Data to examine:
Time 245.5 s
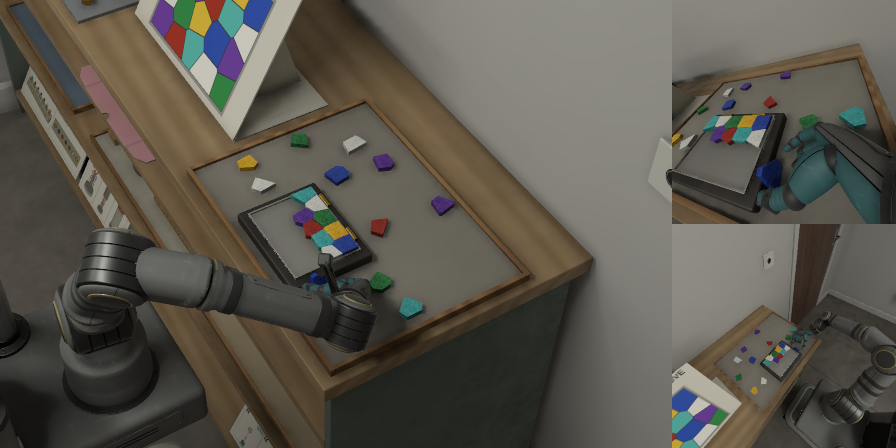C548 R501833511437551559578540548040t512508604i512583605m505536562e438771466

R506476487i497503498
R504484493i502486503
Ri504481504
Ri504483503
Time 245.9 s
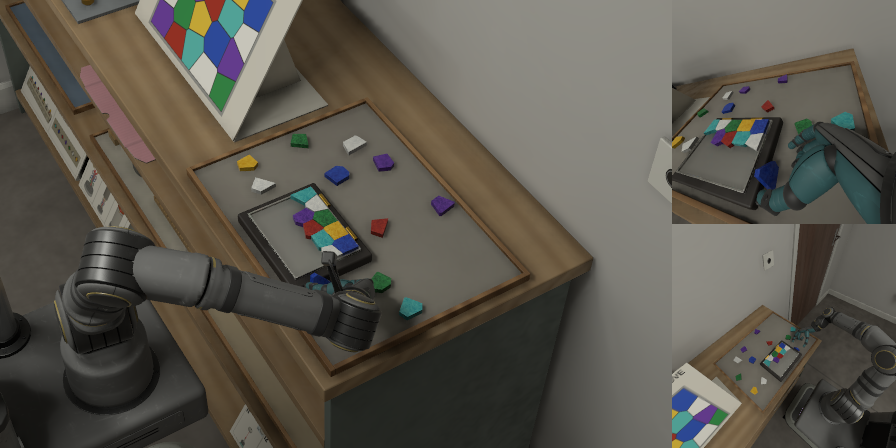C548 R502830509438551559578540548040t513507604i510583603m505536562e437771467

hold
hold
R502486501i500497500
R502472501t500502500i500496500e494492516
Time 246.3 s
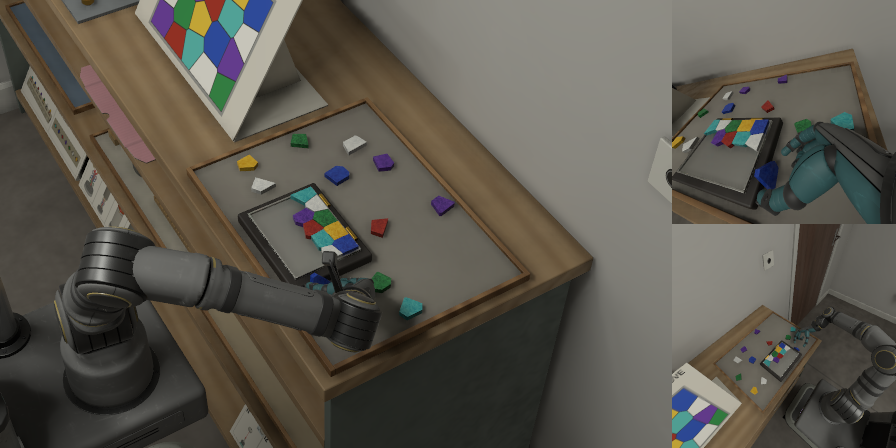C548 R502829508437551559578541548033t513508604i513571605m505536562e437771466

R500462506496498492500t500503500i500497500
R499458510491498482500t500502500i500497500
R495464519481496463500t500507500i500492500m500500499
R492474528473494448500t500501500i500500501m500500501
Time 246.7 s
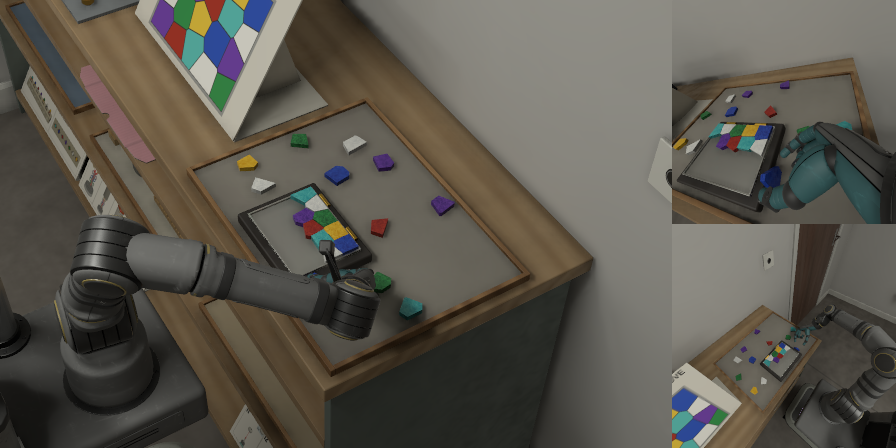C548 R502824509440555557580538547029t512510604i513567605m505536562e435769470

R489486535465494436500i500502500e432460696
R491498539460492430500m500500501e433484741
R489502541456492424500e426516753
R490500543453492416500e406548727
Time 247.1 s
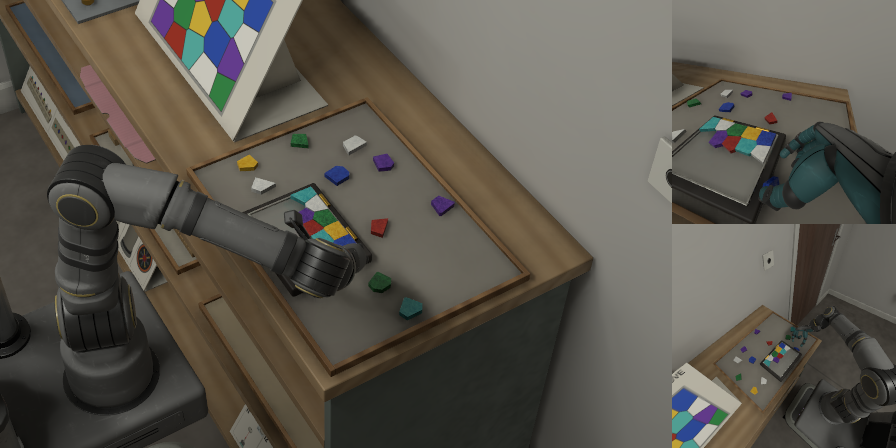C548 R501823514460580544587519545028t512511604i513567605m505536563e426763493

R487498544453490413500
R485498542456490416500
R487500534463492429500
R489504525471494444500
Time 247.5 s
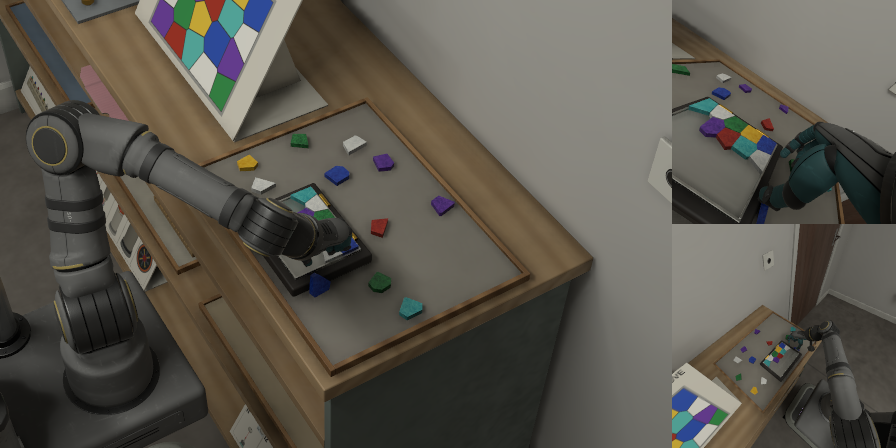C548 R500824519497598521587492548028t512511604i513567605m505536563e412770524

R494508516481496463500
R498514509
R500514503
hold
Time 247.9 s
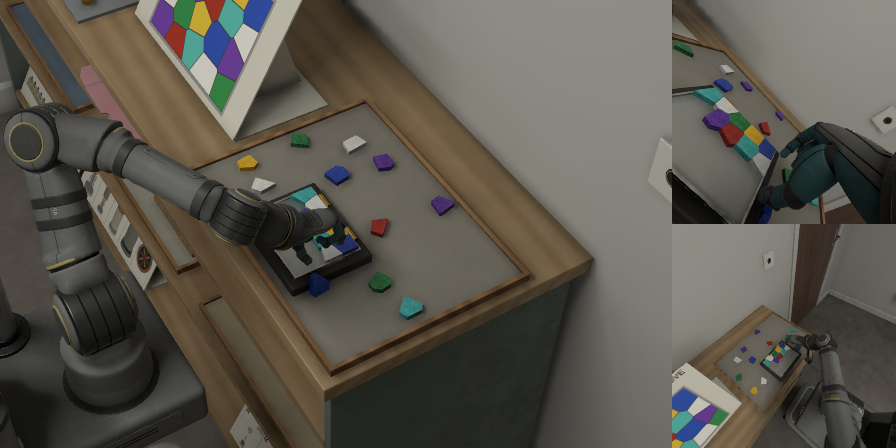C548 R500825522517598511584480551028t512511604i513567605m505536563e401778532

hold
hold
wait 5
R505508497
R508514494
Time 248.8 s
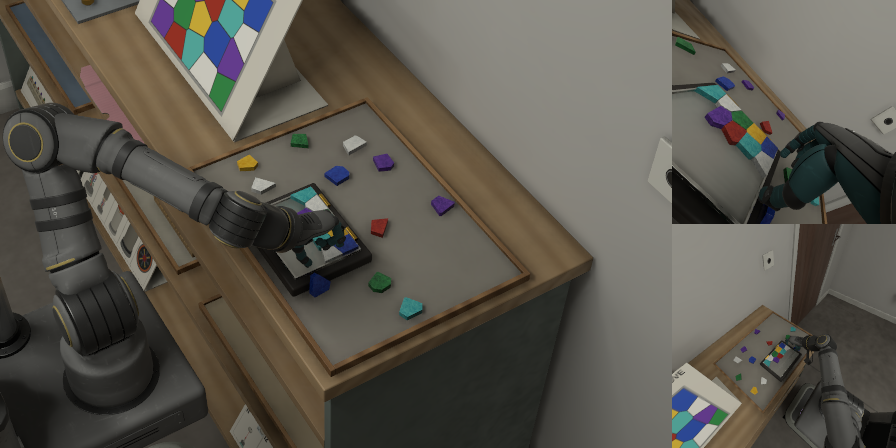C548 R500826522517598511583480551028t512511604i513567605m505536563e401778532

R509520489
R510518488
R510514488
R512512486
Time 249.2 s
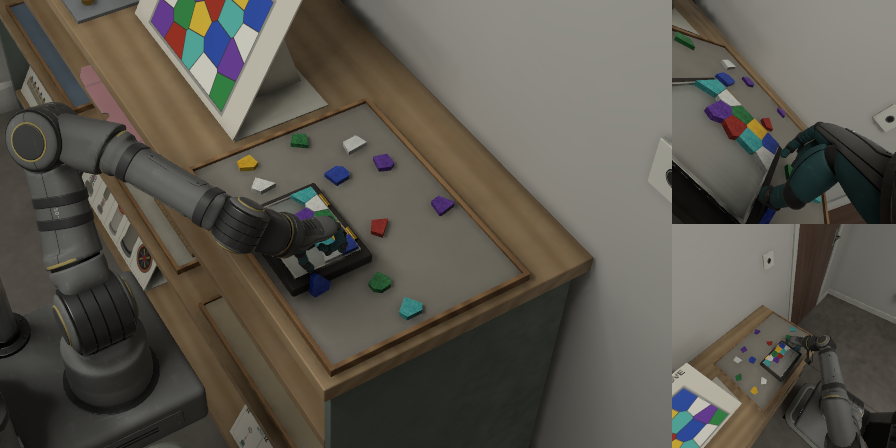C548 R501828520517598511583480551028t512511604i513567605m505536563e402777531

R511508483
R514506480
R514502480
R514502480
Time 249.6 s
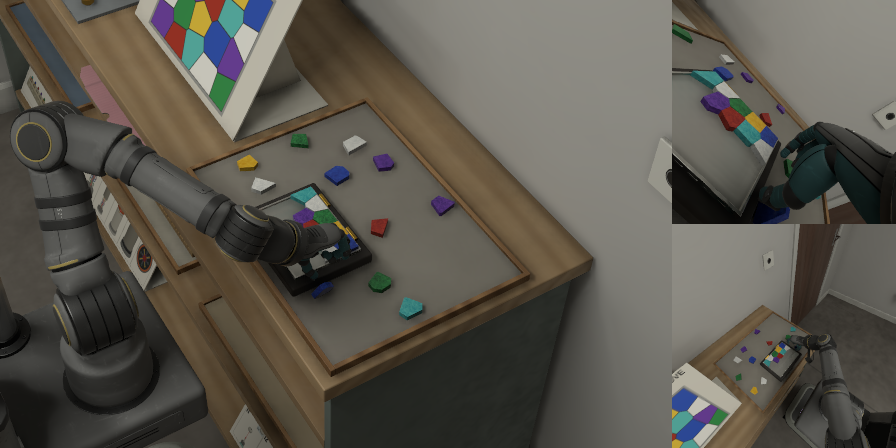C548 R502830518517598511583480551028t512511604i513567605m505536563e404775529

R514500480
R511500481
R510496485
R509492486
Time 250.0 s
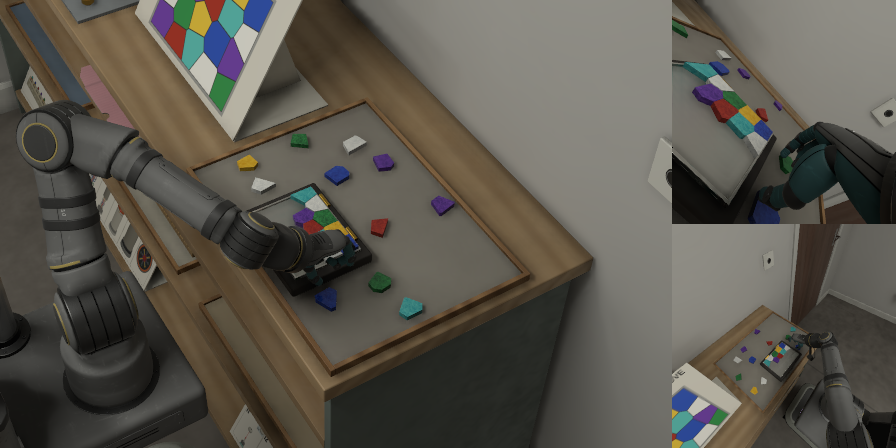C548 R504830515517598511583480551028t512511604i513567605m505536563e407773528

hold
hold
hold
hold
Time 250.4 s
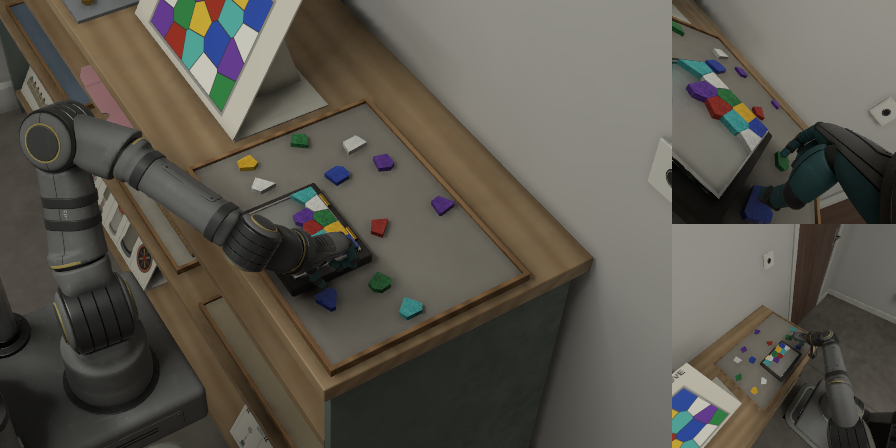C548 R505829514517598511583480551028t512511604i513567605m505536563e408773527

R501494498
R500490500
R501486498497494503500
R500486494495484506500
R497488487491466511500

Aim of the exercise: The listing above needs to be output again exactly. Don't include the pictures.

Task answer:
Time 245.5 s
C548 R501833511437551559578540548040t512508604i512583605m505536562e438771466

R506476487i497503498
R504484493i502486503
Ri504481504
Ri504483503
Time 245.9 s
C548 R502830509438551559578540548040t513507604i510583603m505536562e437771467

hold
hold
R502486501i500497500
R502472501t500502500i500496500e494492516
Time 246.3 s
C548 R502829508437551559578541548033t513508604i513571605m505536562e437771466

R500462506496498492500t500503500i500497500
R499458510491498482500t500502500i500497500
R495464519481496463500t500507500i500492500m500500499
R492474528473494448500t500501500i500500501m500500501
Time 246.7 s
C548 R502824509440555557580538547029t512510604i513567605m505536562e435769470

R489486535465494436500i500502500e432460696
R491498539460492430500m500500501e433484741
R489502541456492424500e426516753
R490500543453492416500e406548727
Time 247.1 s
C548 R501823514460580544587519545028t512511604i513567605m505536563e426763493

R487498544453490413500
R485498542456490416500
R487500534463492429500
R489504525471494444500
Time 247.5 s
C548 R500824519497598521587492548028t512511604i513567605m505536563e412770524

R494508516481496463500
R498514509
R500514503
hold
Time 247.9 s
C548 R500825522517598511584480551028t512511604i513567605m505536563e401778532

hold
hold
wait 5
R505508497
R508514494
Time 248.8 s
C548 R500826522517598511583480551028t512511604i513567605m505536563e401778532

R509520489
R510518488
R510514488
R512512486
Time 249.2 s
C548 R501828520517598511583480551028t512511604i513567605m505536563e402777531

R511508483
R514506480
R514502480
R514502480
Time 249.6 s
C548 R502830518517598511583480551028t512511604i513567605m505536563e404775529

R514500480
R511500481
R510496485
R509492486
Time 250.0 s
C548 R504830515517598511583480551028t512511604i513567605m505536563e407773528

hold
hold
hold
hold
Time 250.4 s
C548 R505829514517598511583480551028t512511604i513567605m505536563e408773527

R501494498
R500490500
R501486498497494503500
R500486494495484506500
R497488487491466511500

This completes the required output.